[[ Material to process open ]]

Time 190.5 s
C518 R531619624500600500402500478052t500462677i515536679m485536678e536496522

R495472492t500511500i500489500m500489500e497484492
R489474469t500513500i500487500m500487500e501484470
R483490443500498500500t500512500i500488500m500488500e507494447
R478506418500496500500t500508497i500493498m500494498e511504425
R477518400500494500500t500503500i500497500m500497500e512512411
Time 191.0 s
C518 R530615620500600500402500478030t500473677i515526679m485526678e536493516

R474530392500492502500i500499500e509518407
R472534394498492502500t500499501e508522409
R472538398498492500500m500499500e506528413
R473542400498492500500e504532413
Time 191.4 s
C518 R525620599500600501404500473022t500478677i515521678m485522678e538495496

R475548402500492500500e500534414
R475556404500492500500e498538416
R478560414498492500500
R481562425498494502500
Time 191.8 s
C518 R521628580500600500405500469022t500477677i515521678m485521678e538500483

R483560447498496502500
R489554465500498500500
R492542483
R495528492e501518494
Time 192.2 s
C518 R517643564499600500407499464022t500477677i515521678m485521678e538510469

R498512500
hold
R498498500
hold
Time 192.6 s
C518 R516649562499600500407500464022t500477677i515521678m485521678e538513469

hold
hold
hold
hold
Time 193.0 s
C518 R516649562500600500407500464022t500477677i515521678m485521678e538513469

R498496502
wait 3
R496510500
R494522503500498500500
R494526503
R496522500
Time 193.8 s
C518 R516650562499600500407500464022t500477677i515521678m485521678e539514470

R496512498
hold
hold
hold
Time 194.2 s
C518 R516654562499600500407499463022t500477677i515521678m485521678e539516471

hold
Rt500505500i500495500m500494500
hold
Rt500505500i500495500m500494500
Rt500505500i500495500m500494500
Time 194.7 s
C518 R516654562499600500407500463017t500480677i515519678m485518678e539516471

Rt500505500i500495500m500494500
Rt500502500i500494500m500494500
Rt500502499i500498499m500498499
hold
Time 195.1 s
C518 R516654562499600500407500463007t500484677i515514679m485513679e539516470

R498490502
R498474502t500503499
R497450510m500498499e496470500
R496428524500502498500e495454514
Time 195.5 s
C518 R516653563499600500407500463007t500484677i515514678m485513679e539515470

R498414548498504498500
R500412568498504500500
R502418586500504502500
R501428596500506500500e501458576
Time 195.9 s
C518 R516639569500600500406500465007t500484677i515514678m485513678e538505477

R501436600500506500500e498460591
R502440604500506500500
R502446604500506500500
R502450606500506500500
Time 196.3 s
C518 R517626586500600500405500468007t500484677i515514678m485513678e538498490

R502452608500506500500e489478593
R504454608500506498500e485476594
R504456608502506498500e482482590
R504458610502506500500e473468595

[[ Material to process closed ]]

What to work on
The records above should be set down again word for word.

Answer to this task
Time 190.5 s
C518 R531619624500600500402500478052t500462677i515536679m485536678e536496522

R495472492t500511500i500489500m500489500e497484492
R489474469t500513500i500487500m500487500e501484470
R483490443500498500500t500512500i500488500m500488500e507494447
R478506418500496500500t500508497i500493498m500494498e511504425
R477518400500494500500t500503500i500497500m500497500e512512411
Time 191.0 s
C518 R530615620500600500402500478030t500473677i515526679m485526678e536493516

R474530392500492502500i500499500e509518407
R472534394498492502500t500499501e508522409
R472538398498492500500m500499500e506528413
R473542400498492500500e504532413
Time 191.4 s
C518 R525620599500600501404500473022t500478677i515521678m485522678e538495496

R475548402500492500500e500534414
R475556404500492500500e498538416
R478560414498492500500
R481562425498494502500
Time 191.8 s
C518 R521628580500600500405500469022t500477677i515521678m485521678e538500483

R483560447498496502500
R489554465500498500500
R492542483
R495528492e501518494
Time 192.2 s
C518 R517643564499600500407499464022t500477677i515521678m485521678e538510469

R498512500
hold
R498498500
hold
Time 192.6 s
C518 R516649562499600500407500464022t500477677i515521678m485521678e538513469

hold
hold
hold
hold
Time 193.0 s
C518 R516649562500600500407500464022t500477677i515521678m485521678e538513469

R498496502
wait 3
R496510500
R494522503500498500500
R494526503
R496522500
Time 193.8 s
C518 R516650562499600500407500464022t500477677i515521678m485521678e539514470

R496512498
hold
hold
hold
Time 194.2 s
C518 R516654562499600500407499463022t500477677i515521678m485521678e539516471

hold
Rt500505500i500495500m500494500
hold
Rt500505500i500495500m500494500
Rt500505500i500495500m500494500
Time 194.7 s
C518 R516654562499600500407500463017t500480677i515519678m485518678e539516471

Rt500505500i500495500m500494500
Rt500502500i500494500m500494500
Rt500502499i500498499m500498499
hold
Time 195.1 s
C518 R516654562499600500407500463007t500484677i515514679m485513679e539516470

R498490502
R498474502t500503499
R497450510m500498499e496470500
R496428524500502498500e495454514
Time 195.5 s
C518 R516653563499600500407500463007t500484677i515514678m485513679e539515470

R498414548498504498500
R500412568498504500500
R502418586500504502500
R501428596500506500500e501458576
Time 195.9 s
C518 R516639569500600500406500465007t500484677i515514678m485513678e538505477

R501436600500506500500e498460591
R502440604500506500500
R502446604500506500500
R502450606500506500500
Time 196.3 s
C518 R517626586500600500405500468007t500484677i515514678m485513678e538498490

R502452608500506500500e489478593
R504454608500506498500e485476594
R504456608502506498500e482482590
R504458610502506500500e473468595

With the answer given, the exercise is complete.